Данила обошел комнату медленным, оценивающим шагом. Его пальцы провели по подоконнику, покрытому толстым слоем пыли, оставив четкие борозды. Он подошел к дивану, похлопал ладонью по сиденью. Пыль взметнулась столбом.
«Сядь, Глеб. Поговорим».
Он сам опустился на ближний к печке край дивана, откинулся, положил руки на колени. Поза была непринужденной, владельческой. Глеб нерешительно подошел к другому концу дивана, сел на самый край. Пружины жалобно заскрипели под ним. Взгляд упал на ноги Данилы. На одном дорогом ботинке развязался шнурок. Глеб открыл было рот, чтобы сказать, но Данила заговорил первым, его голос, обычно такой звонкий, теперь звучал приглушенно, как из колодца.
«Ты извини, что тогда не взяли. В спектакль. – Он махнул рукой, будто отмахиваясь от назойливой мухи. – Ладно, Глеб. Ничего. Знаешь, у меня… была когда-то крыса. Белая. Домашняя. Ручная совсем».
Глеб моргнул, сбитый с толку. Крыса? Здесь? Он невольно скользнул взглядом по углам, по щелям у плинтусов, под диван. Тени там шевелились плотнее, чем должно. Ничего белого не увидел. Только шнурок Данилы, болтающийся.
«Однажды мамаша ее взяла да и унесла к соседям. У тех тоже белые крысы водились. – Данила говорил ровно, но в его глазах не было тепла при воспоминании. Они были пустыми, как окна этого дома. – А потом… та крыса родила. Четырех крысят. Трое – клубочки, розовые, пищат. А один… дефектный. Задних лап не было. Вместо них – культяпки. Ползал, извиваясь, как червяк».
Он замолчал, уставившись на Глеба. Тот почувствовал, как по спине побежали мурашки. Запах псины стал невыносимым, въедался в одежду.

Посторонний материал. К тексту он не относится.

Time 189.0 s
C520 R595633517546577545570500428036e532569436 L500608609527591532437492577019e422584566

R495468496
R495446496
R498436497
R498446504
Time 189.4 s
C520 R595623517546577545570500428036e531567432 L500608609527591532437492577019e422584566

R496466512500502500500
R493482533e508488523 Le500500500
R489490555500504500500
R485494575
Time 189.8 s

«И знаешь, что случилось? – Данила наклонился вперед, его голос стал тише, интимнее, но от этого только страшнее. – Крыса-мать взяла… и съела троих. Нормальных. Здоровых. А дефектного… оставила. Выкормила. Глупая, да?»
Глеб непонимающе хлопал глазами. В горле пересохло. Он попытался сглотнуть, но не смог.

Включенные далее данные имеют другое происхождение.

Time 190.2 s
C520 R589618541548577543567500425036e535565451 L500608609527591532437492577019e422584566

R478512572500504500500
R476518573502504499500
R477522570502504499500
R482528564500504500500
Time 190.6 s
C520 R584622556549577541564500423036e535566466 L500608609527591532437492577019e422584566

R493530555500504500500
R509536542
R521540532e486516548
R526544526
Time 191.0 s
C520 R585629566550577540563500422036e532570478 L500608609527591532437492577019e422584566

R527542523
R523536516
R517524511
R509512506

«Он и вырос… уродцем. Ползал на передних лапах, брюхо волочил. И внутри у него что-то болело. Постоянно. Пищал, даже если легонько тронешь. Жалко его было. – В голосе Данилы не было и тени жалости. – Но одно утешение у него было. Мороженое. Облизывался, так пищал, когда видел! Жрал, пока не отключался. Может, от холода боль отпускала? Не знаю. Единственная радость в его жалкой жизни».
Данила замолчал, изучая реакцию Глеба. Тот сидел, сжавшись в комок, уставившись в грязный пол. По щеке скатилась капля пота. Или слеза? Он не разбирал.

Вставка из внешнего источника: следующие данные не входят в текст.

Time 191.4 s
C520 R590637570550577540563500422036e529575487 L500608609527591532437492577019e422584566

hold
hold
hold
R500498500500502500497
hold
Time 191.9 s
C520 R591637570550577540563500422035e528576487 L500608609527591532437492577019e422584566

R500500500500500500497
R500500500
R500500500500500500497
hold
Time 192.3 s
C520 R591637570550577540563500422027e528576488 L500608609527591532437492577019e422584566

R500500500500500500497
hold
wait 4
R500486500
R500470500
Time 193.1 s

«И вот я все думал… – Данила продолжил, и его голос стал резче, требовательнее. – Зачем он жил? А? Какая от него польза? Мать-крыса – польза была, она мне нравилась, забавная. И себе от жизни радость была. А этот уродец? Кого он порадовал? Самому ему только боль да мука. Почему он цеплялся? Мог ведь… не жрать. Не пить. Сдохнуть. Ради чего? Ради порции мороженого?»
Он встал. Его тень, отброшенная слабым светом из прихожей, легла на Глеба огромной, искаженной, с рогами или шипами на голове. Запах псины стал физически давить, как подушка на лицо. Глеб почувствовал, как по щеке скатывается слеза. Потом вторая. Он не пытался их вытереть.
«Но ты, Глеб… – Данила сделал шаг к нему. Его голос упал до шепота, но каждое слово врезалось в сознание, как гвоздь. – Ты ведь не крысёнок. И не бомж тот, Вещий Васька, что мозги последние пропил. Ты… всё понимаешь. Скажи мне. Честно. Для чего ты живёшь?»
Глеб зажмурился. Слезы текли по его щекам, смешиваясь с пылью. Он уткнулся взглядом в трещину на полу, пытаясь найти там ответ. Найти хоть что-то.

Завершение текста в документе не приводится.